If you're using an environment other than the main environment, then before asking any questions to your Twined services, set the TWINED_SERVICES_TOPIC_NAME environment variable to the name of the Twined services Pub/Sub topic (this is set when deploying a service network. It will be in the form <environment-name>.octue.twined.services

Note

Not including a service revision tag will cause your question to be sent to the default revision of the service (usually the latest deployed version). This is determined by making a request to a service registry if one or more registries are defined. If none of the service registries contain an entry for this service, a specific service revision tag must be used.

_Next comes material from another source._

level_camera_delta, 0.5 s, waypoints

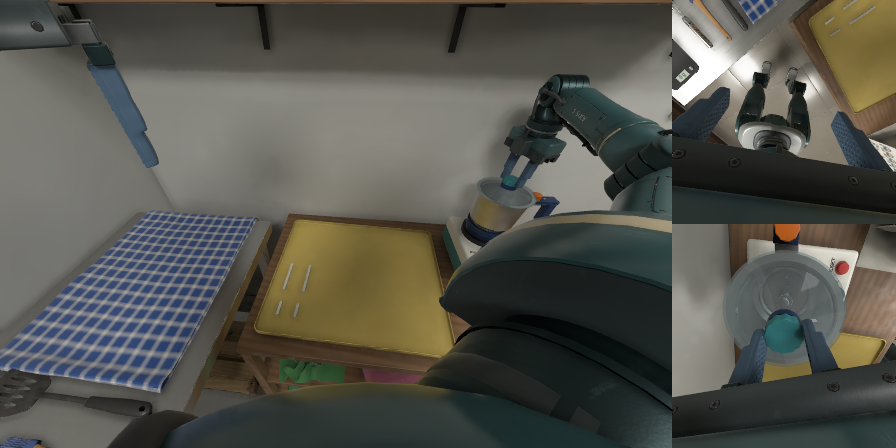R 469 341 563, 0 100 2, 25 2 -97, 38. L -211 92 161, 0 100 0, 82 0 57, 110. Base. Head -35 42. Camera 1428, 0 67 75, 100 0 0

You can also set the following options when you call Child.ask:

  • children - If the child has children of its own (i.e. grandchildren of the parent), this optional argument can be used to override the child's "default" children. This allows you to specify particular versions of grandchildren to use (see this subsection below).
  • subscribe_to_logs - if true, the child will forward its logs to you
  • allow_local_files - if true, local files/datasets are allowed in any input manifest you supply
  • handle_monitor_message - if provided a function, it will be called on any monitor messages from the child
  • record_events -- if true, events received from the parent while it processes the question are saved to the Child.received_events property
  • save_diagnostics - must be one of {"SAVE_DIAGNOSTICS_OFF", "SAVE_DIAGNOSTICS_ON_CRASH", "SAVE_DIAGNOSTICS_ON"}; if turned on, allow the input values and manifest (and its datasets) to be saved by the child either all the time or just if the analysis fails
  • question_uuid - if provided, the question will use this UUID instead of a generated one
  • push_endpoint - if provided, the result and other events produced during the processing of the question will be pushed to this HTTP endpoint (a URL)
  • asynchronous - if true, don't wait for an answer to the question (the result and other events can be retrieved from the event store later
  • cpus - the number of CPUs to request for the question; defaults to the number set by the child service
  • memory - the amount of memory to request for the question e.g. "256Mi" or "1Gi"; defaults to the amount set by the child service
  • ephemeral_storage - the amount of ephemeral storage to request for the question e.g. "256Mi" or "1Gi"; defaults to the amount set by the child service
  • timeout - how long in seconds to wait for an answer (None by default - i.e. don't time out)

If the question fails:

  • If raise_errors=False, the unraised error is returned
  • If raise_errors=False and max_retries > 0, the question is retried up to this number of times
  • If raise_errors=False, max_retries > 0, and prevent_retries_when is a list of exception types, the question is retried unless the error type is in the list
  • If raise_errors=False, log_errors=True, and the question fails after its final retry, the error is logged

Exceptions raised by a child

If a child raises an exception while processing your question, the exception will always be forwarded and re-raised in your local service or python session. You can handle exceptions in whatever way you like.

Timeouts

If setting a timeout, bear in mind that the question has to reach the child, the child has to run its analysis on the inputs sent to it (this will most likely make up the dominant part of the wait time), and the answer has to be sent back to the parent. If you're not sure how long a particular analysis might take, it's best to set the timeout to None initially or ask the owner/maintainer of the child for an estimate.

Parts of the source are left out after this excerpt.